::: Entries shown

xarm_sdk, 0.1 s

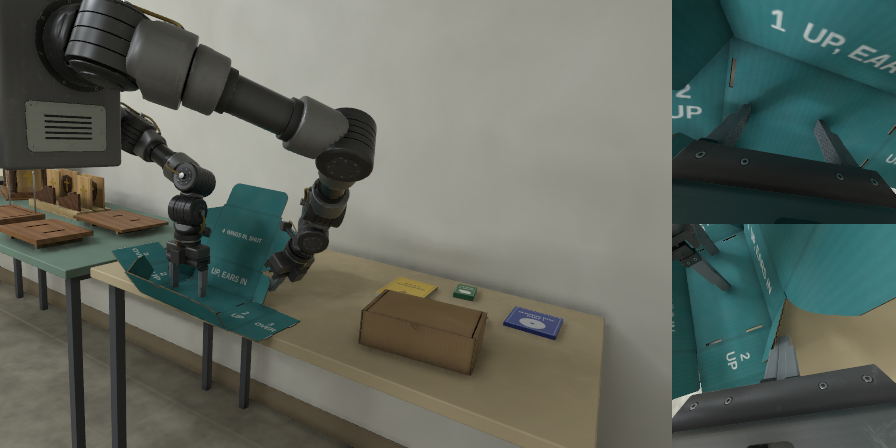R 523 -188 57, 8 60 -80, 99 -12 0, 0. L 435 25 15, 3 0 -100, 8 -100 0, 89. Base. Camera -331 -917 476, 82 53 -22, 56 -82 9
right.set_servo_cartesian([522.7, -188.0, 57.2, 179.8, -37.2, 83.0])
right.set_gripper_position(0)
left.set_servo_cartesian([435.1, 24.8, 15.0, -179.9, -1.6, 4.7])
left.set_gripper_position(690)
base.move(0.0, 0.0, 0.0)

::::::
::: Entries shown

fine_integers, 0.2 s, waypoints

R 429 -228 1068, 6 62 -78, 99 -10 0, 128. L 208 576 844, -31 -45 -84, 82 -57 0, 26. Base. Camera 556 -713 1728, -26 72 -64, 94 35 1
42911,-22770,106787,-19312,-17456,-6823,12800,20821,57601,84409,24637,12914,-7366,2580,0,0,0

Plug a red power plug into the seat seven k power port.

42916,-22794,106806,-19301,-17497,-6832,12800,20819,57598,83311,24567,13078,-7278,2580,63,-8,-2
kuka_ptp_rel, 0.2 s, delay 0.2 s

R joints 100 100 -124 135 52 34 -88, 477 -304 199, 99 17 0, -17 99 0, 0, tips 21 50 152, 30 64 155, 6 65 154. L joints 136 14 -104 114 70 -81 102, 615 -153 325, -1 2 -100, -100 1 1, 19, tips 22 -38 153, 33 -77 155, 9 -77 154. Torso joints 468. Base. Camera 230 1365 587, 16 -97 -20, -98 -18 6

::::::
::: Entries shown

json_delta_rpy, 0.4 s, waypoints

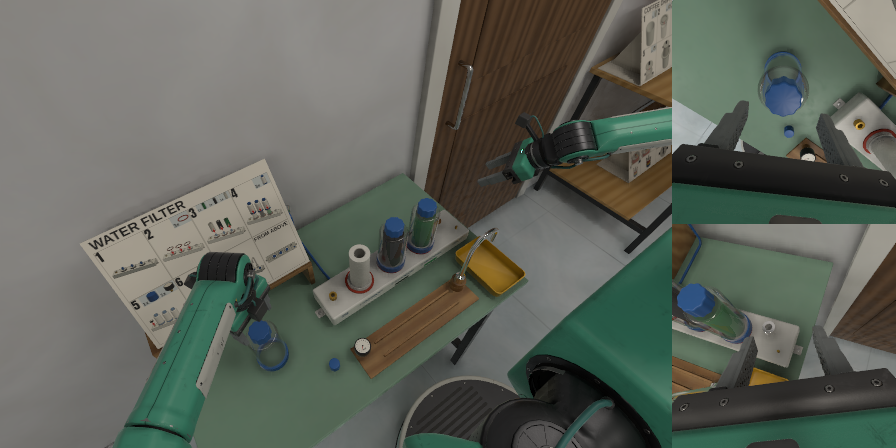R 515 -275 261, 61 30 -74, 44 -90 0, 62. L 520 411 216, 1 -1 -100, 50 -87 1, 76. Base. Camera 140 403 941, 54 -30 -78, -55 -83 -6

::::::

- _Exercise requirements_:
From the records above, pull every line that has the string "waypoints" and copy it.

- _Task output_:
fine_integers, 0.2 s, waypoints
json_delta_rpy, 0.4 s, waypoints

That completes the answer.